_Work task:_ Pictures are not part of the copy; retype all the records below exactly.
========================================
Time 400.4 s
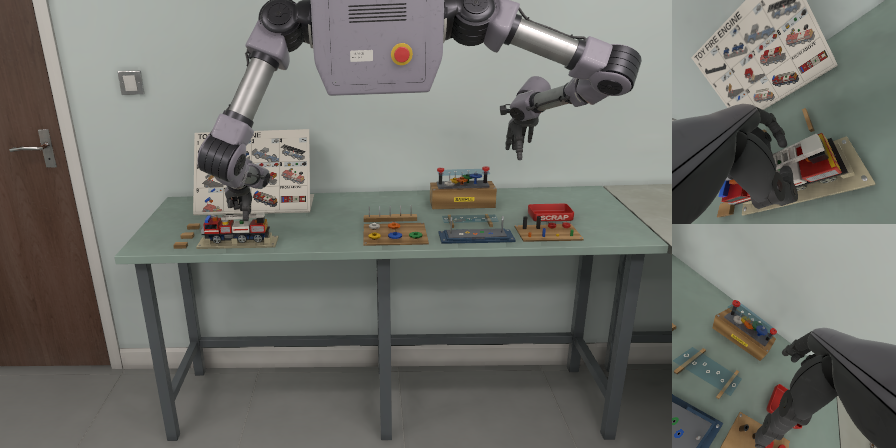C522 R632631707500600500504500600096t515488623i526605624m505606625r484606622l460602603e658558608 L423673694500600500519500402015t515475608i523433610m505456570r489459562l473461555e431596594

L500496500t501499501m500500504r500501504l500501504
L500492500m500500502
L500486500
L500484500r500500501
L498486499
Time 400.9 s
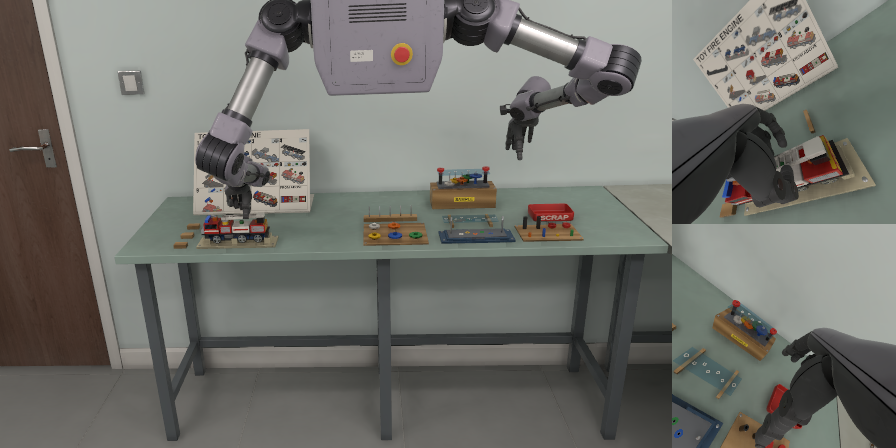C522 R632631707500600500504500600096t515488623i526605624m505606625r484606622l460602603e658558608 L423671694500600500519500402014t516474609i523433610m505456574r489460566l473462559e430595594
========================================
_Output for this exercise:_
Time 400.4 s
C522 R632631707500600500504500600096t515488623i526605624m505606625r484606622l460602603e658558608 L423673694500600500519500402015t515475608i523433610m505456570r489459562l473461555e431596594

L500496500t501499501m500500504r500501504l500501504
L500492500m500500502
L500486500
L500484500r500500501
L498486499
Time 400.9 s
C522 R632631707500600500504500600096t515488623i526605624m505606625r484606622l460602603e658558608 L423671694500600500519500402014t516474609i523433610m505456574r489460566l473462559e430595594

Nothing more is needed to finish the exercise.